Anderlecht. De la fabrique textile d’origine, devenue un temps entrepôt de stockage pharmaceutique, il ne reste plus que le squelette de béton, et une succession de gigantesques plateaux dénudés: un open space, un vrai. Avant d’être complètement rasé dans quelques mois, le bâtiment est loué à des artistes qui peuvent s’approprier les lieux -polaires, en ce mois de février. On suit Lize Spit, démarche décidée, chignon-nichoir à la Selah Sue, col roulé rouge électrique, jusqu’au deuxième étage. Dans un coin, un mur composé de centaines de VHS grises et jaunes empilées. Une peluche panthère posée sur un billard. Des marques fluo au sol. Un peu plus loin, de grands dessins inachevés. Cet après-midi, Lize a accepté de prendre la pose au milieu de ce qui est aujourd’hui son bureau partagé. « À un moment, j’ai même accepté de faire des photos sur mon lit, mais je ne fais plus trop ça maintenant: on donne déjà beaucoup de son intime en interview, je trouve. » Un peu plus tard, on la suit à vélo dans un labyrinthe de petites rues grises à proximité de la gare du Midi. Son compagnon est à la maison -leur chat aussi. La conversation se déroulera dans un français fluide. « La mère de mon copain est francophone. Et aussi il y a cinq ans, j’ai travaillé dans un magasin de vêtements de grossesse, alors je sais très bien dire toutes les choses qui concernent la grossesse en français, mais je n’ai pas aussi bien les mots pour mon livre, je crois! (rires) »

Passer la frontière

Ce qui a amené cette fille de 28 ans aux grands yeux clairs à poser jusque dans sa chambre à coucher s’appelle le succès. On ne s’en rend pas forcément compte dans les rues de Bruxelles, mais côté flamand de la frontière linguistique, Lize est vraiment devenue quelqu’un. Sorti en janvier 2016 en VO aux hollandaises éditions Das Mag, son premier roman Het Smelt (« Ca fond ») lui a fait vivre ces derniers mois une véritable success-story. Après en avoir durement acquis les droits de traduction aux enchères de la Foire du livre de Francfort, dont il a constitué l’année dernière un des « hot books », les éditions Actes Sud viennent de traduire son best-seller en français.

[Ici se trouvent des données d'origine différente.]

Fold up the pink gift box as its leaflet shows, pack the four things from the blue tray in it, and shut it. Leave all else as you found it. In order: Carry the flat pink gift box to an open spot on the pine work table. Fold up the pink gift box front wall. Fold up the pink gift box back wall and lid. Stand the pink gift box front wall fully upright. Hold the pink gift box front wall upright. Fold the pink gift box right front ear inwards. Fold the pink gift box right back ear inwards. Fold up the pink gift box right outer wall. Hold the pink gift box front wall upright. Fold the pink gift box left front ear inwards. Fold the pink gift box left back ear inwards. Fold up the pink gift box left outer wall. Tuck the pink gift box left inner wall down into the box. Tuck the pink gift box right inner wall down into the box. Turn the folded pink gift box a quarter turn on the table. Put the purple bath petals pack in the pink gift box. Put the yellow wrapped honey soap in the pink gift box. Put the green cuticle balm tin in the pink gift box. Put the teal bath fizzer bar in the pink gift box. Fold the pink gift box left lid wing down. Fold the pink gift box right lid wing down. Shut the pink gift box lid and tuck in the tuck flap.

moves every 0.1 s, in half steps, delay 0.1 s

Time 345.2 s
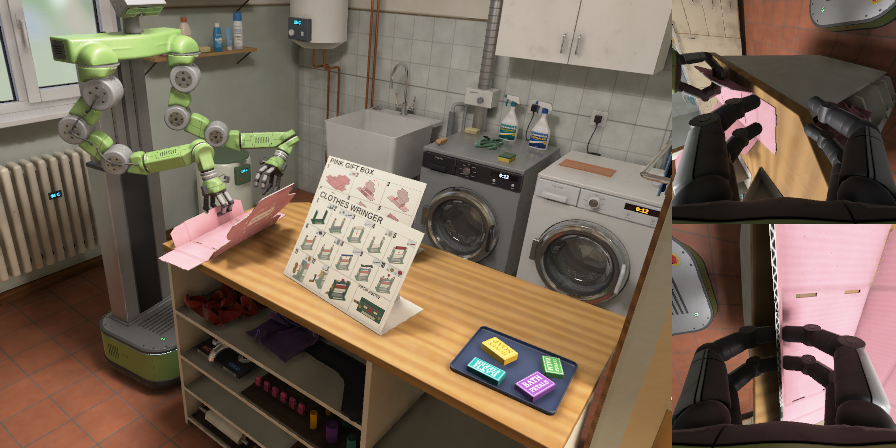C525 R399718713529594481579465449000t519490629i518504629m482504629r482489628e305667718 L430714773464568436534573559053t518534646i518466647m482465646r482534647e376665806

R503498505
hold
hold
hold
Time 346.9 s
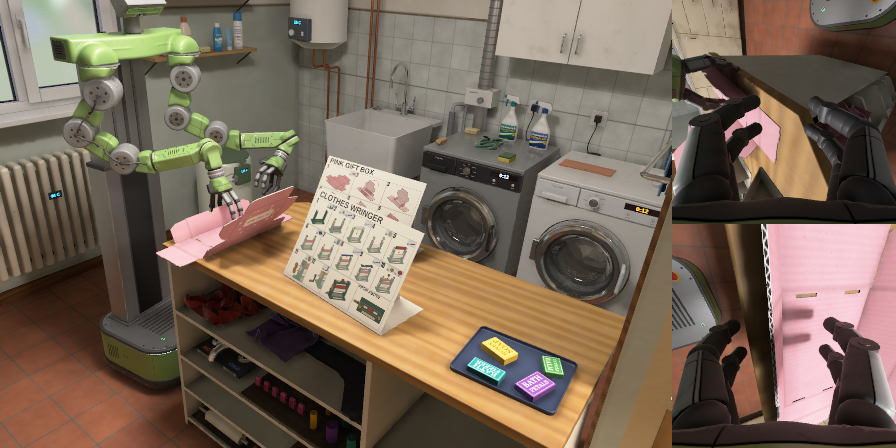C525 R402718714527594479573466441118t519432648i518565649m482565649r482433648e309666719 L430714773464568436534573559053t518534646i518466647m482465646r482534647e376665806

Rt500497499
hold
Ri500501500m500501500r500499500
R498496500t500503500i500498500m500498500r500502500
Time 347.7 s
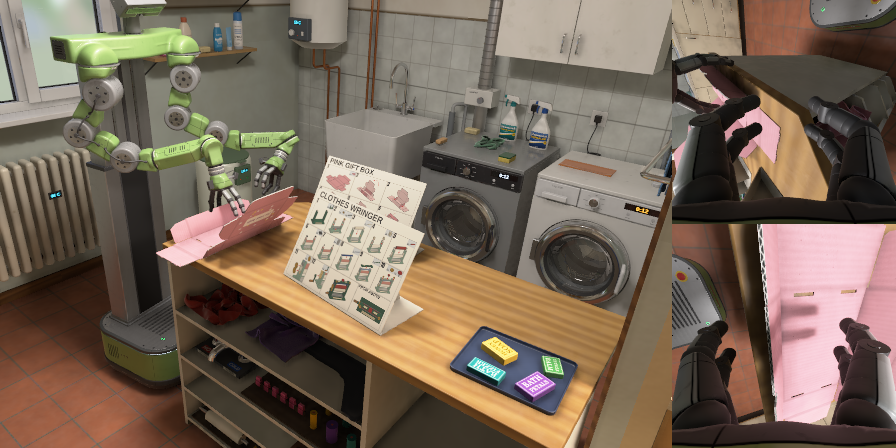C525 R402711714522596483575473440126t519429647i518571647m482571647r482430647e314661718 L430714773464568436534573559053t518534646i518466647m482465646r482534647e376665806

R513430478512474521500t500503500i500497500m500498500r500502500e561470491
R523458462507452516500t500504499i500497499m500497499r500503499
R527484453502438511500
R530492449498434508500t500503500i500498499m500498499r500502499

Publiée par une maison d’édition aux Pays-Bas (pour toucher un marché plus large), traduite par un éditeur français (pour les mêmes raisons): le parcours, ironique, est celui de pas mal d’auteurs flamands (David Van Reybrouck, Peter Terrin, Joseph Pearce ou encore Kristien Hemmerechts, rien que chez Actes Sud). De quoi renforcer encore un peu plus l’absurdité d’une distance, pour celle qui habite à Bruxelles depuis onze ans. « Depuis deux ans, j’ai souvent été invitée à la VRT. La RTBF est juste de l’autre côté du couloir: j’ai parfois pensé que une fois que mon livre serait traduit, j’allais enfin pouvoir passer cette frontière (sourire). »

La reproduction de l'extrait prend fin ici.